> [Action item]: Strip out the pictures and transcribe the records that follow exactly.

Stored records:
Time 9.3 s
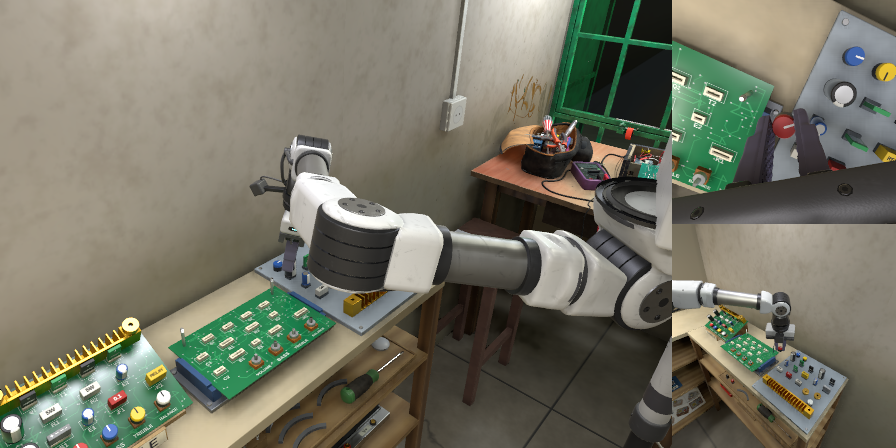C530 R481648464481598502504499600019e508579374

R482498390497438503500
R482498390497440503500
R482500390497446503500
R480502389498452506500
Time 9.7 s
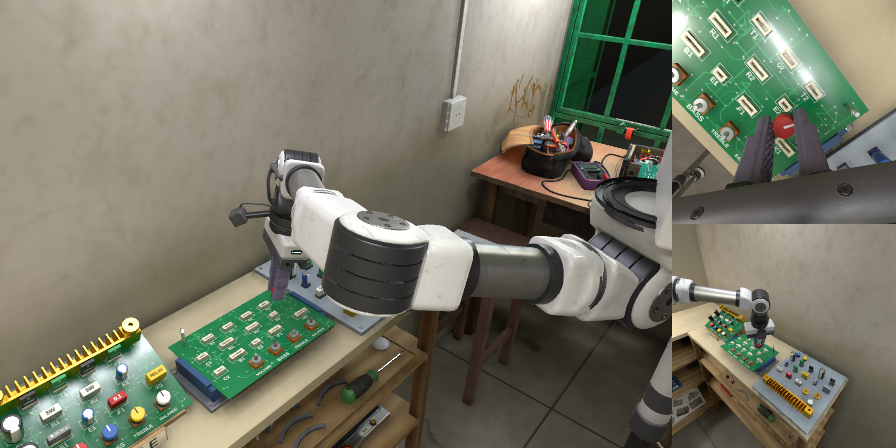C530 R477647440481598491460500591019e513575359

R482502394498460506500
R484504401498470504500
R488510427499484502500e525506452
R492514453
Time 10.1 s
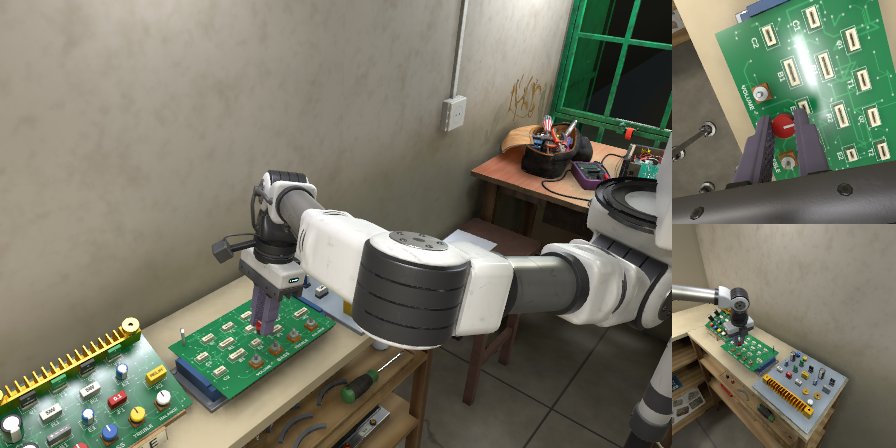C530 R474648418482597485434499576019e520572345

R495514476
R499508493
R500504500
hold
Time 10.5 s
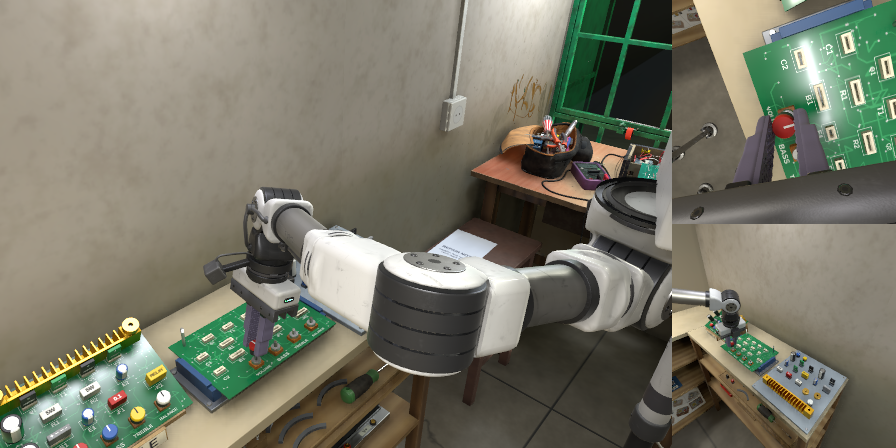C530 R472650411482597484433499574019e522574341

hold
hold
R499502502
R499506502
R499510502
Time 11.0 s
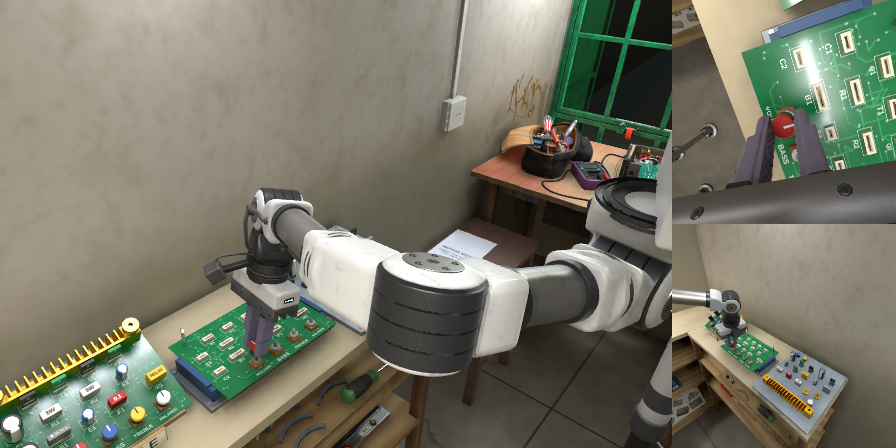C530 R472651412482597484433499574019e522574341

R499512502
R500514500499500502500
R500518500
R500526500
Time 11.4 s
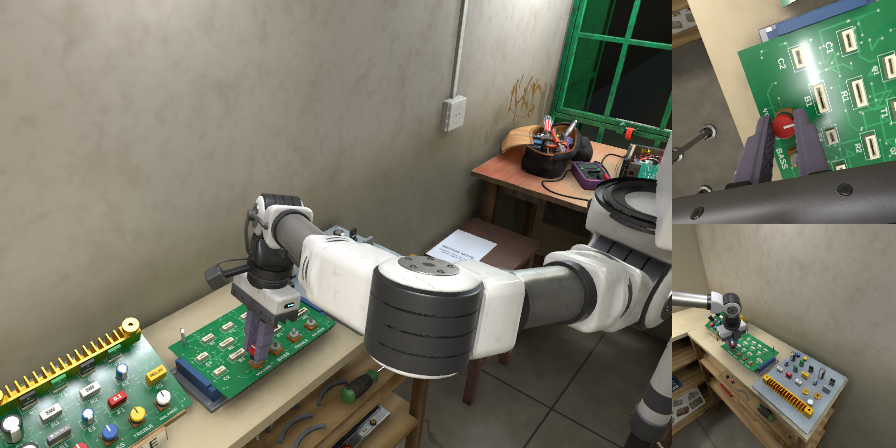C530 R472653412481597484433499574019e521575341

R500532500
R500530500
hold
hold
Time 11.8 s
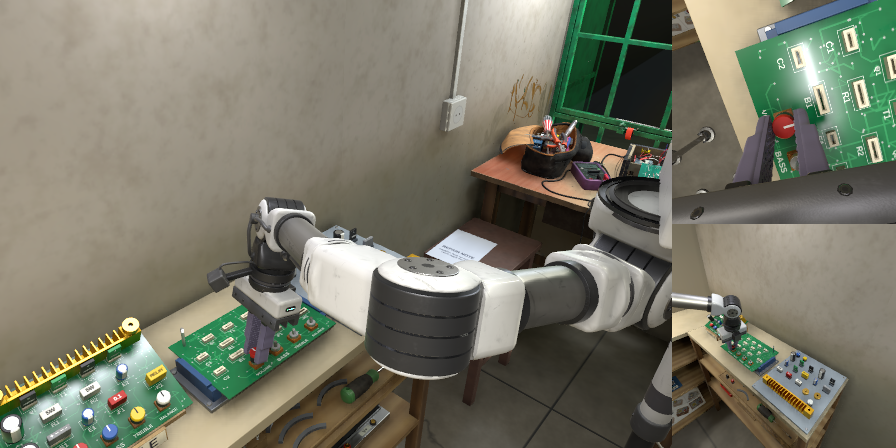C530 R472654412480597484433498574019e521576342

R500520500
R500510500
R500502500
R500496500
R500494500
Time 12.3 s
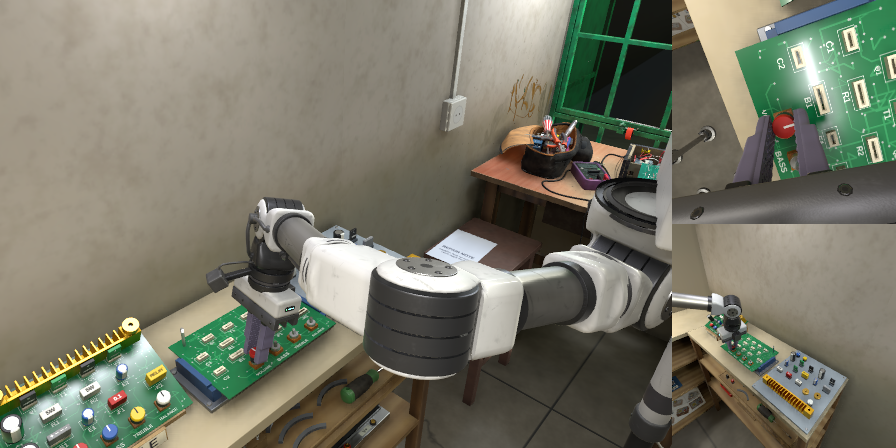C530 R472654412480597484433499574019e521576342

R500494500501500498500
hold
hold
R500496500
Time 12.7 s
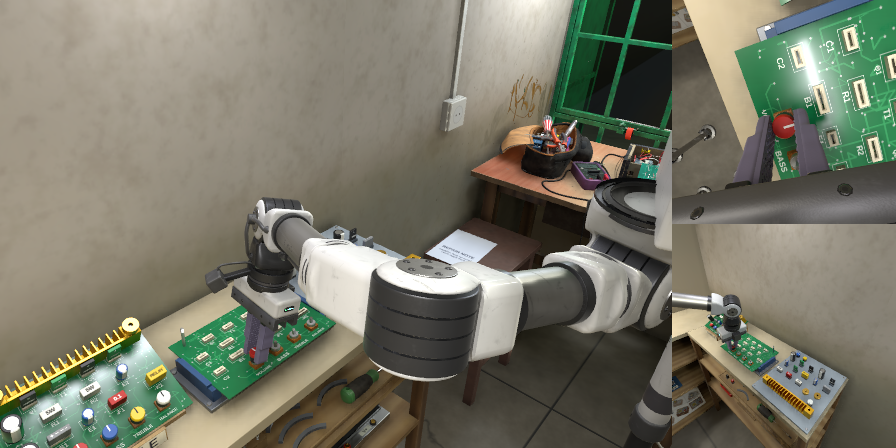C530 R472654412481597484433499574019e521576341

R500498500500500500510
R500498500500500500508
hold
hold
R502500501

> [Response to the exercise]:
Time 9.3 s
C530 R481648464481598502504499600019e508579374

R482498390497438503500
R482498390497440503500
R482500390497446503500
R480502389498452506500
Time 9.7 s
C530 R477647440481598491460500591019e513575359

R482502394498460506500
R484504401498470504500
R488510427499484502500e525506452
R492514453
Time 10.1 s
C530 R474648418482597485434499576019e520572345

R495514476
R499508493
R500504500
hold
Time 10.5 s
C530 R472650411482597484433499574019e522574341

hold
hold
R499502502
R499506502
R499510502
Time 11.0 s
C530 R472651412482597484433499574019e522574341

R499512502
R500514500499500502500
R500518500
R500526500
Time 11.4 s
C530 R472653412481597484433499574019e521575341

R500532500
R500530500
hold
hold
Time 11.8 s
C530 R472654412480597484433498574019e521576342

R500520500
R500510500
R500502500
R500496500
R500494500
Time 12.3 s
C530 R472654412480597484433499574019e521576342

R500494500501500498500
hold
hold
R500496500
Time 12.7 s
C530 R472654412481597484433499574019e521576341

R500498500500500500510
R500498500500500500508
hold
hold
R502500501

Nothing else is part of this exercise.